In Frankfurt wie in anderen Städten gehen Museen, Theater und Verlage zunehmend nach draußen, um neues Publikum zu finden. „Solche Veranstaltungen“, hofft Kulturdezernent Felix Semmelroth, „können auch Leute neu für bestimmte Kulturgüter interessieren, gerade in ihrer oft ungezwungenen Atmosphäre.“ Als herausragendes Beispiel nennt er die beiden Museumsfeste „Museumsuferfest“ und „Lange Nacht“. „Da können Sie an einem Abend durch ein Dutzend Häuser flanieren und sich inspirieren lassen, wo Sie demnächst einmal ausführlich reinschauen wollen“, schwärmt er.
Auch Verlage haben das Prinzip für die Eigenwerbung entdeckt. Im April lud zum Beispiel Schöffling in die Nationalbibliothek zur Eröffnung der Reihe „Frankfurt liest ein Buch“. Eigentlich ist der Große Saal mit mehreren hundert Plätzen dafür ausreichend. Doch diesmal mussten Leute abgewiesen werden.
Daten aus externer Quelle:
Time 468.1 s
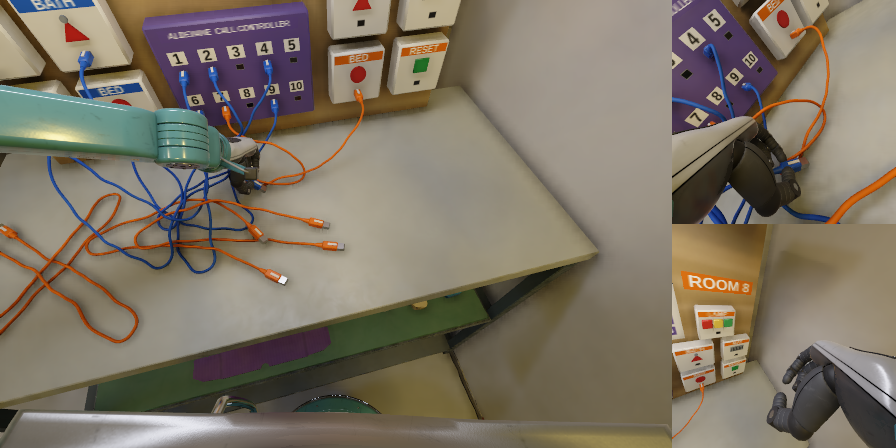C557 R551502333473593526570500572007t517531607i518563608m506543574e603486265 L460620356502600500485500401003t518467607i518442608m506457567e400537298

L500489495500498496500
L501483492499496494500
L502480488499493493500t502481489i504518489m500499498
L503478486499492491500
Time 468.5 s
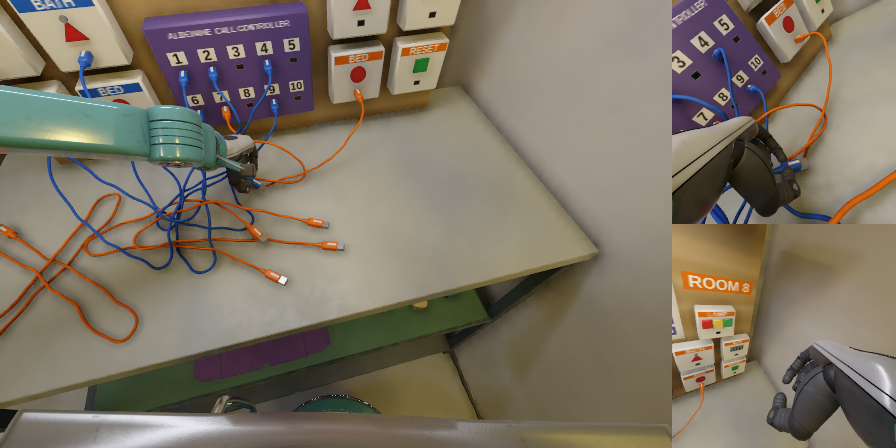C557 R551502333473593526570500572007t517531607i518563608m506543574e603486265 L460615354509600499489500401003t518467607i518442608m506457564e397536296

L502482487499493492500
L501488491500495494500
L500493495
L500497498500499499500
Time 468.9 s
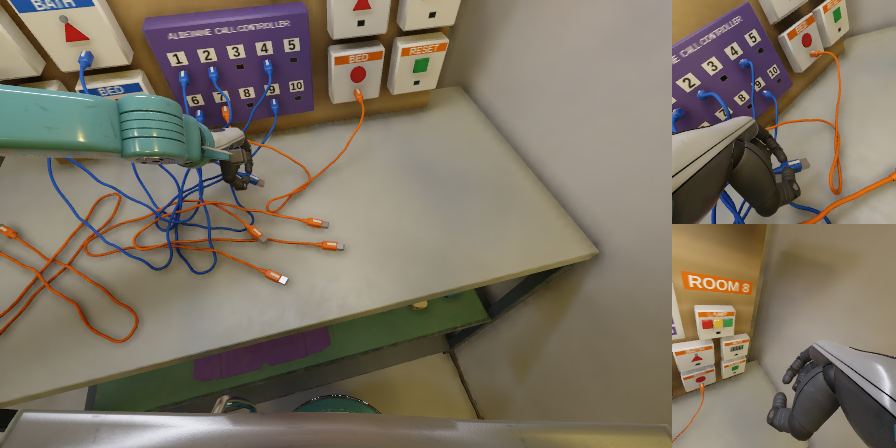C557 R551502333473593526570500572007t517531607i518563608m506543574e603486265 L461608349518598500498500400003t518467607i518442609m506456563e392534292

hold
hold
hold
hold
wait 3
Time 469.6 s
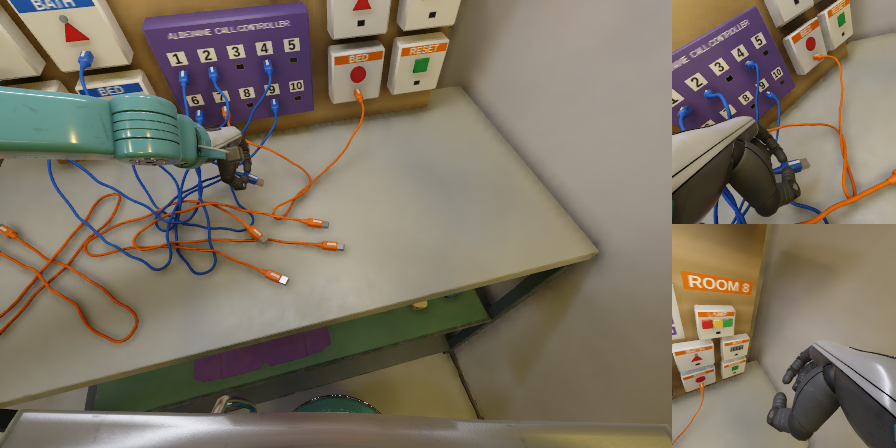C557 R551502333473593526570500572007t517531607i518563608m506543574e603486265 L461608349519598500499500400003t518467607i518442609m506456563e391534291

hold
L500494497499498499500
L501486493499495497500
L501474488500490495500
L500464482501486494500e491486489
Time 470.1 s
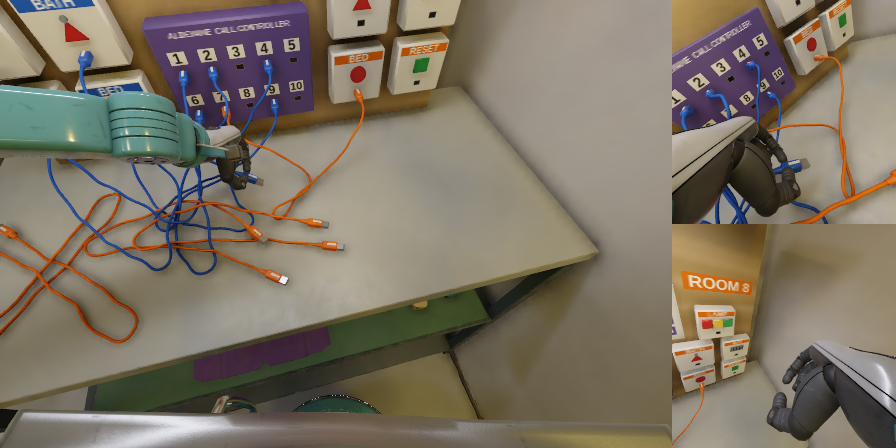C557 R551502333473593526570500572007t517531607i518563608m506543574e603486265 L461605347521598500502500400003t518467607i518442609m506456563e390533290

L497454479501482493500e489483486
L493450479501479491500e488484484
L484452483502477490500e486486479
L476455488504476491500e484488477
Prominente wie Krimiautor Jan Seghers, Michi Herl und der ARD-Börsenjournalist Frank Lehmann lasen aus „Kaiserhofstraße 12“. Das Buch erzählt die Geschichte einer jüdischen Familie, die ganz offen während der Nazi-Diktatur in Frankfurt überleben konnte. „Wunder“ war das am meisten gebrauchte Wort des Abends.
Die Reihe mit 200 Veranstaltungen in Buchhandlungen, Schulen, einem Parkhaus oder der schummrigen „Venus Bar“ erreichte 17 000 Menschen. „Das Zauberwort war ‚unser Städtche‘“, sagte Organisator Lothar Ruske, Buchliebhaber und Literaturpromotor. „Selten hat eine Veranstaltung so viel Identität gestiftet“, ergänzt Kulturdezernent Semmelroth. Und viele kauften am Büchertisch, die eher selten eine Buchhandlung betreten.
Auch das „LiteraTurm“-Festival vertraut nicht allein auf die Macht des Wortes, sondern auch auf die Magie des Ortes. Es führt sein Publikum in die Türme der Stadt. In diesem Jahr eröffnete es in Frankfurts neuestem Wolkenkratzer, dem 170 Meter hohen Opernturm, einem Bürohochhaus neben der Alten Oper. Hauptmieter ist die Schweizer Bank UBS. Rund 350 Menschen strömten in den 43. Stock, genossen den Blick über die Stadt von einem ihrer höchsten Punkte – und scharten sich danach um ein Podium aus Wissenschaftlern und Literaten, die über neuere Literatur sprachen.
Doch von dieser hohen Warte aus wurde auch eine Nebenwirkung des Konzeptes sichtbar: Wenn der Ort – neudeutsch: die Location – für einen Teil des Publikums attraktiver ist als das Programm, müssen die Veranstalter mit spürbarer Ungeduld der Besucher rechnen. Schon früh lichteten sich bei „LiteraTurm“-Beginn die Reihen. „Sehr elitär“, merkte ein Gast im Hinausgehen an. Immerhin: Die Veranstaltungen waren ausverkauft. Nur eine Buchhändlerin grummelte, sie habe im letzten Jahr mehr verkauft. Für das Buch wurde ja auch weniger geworben als für das Bauwerk.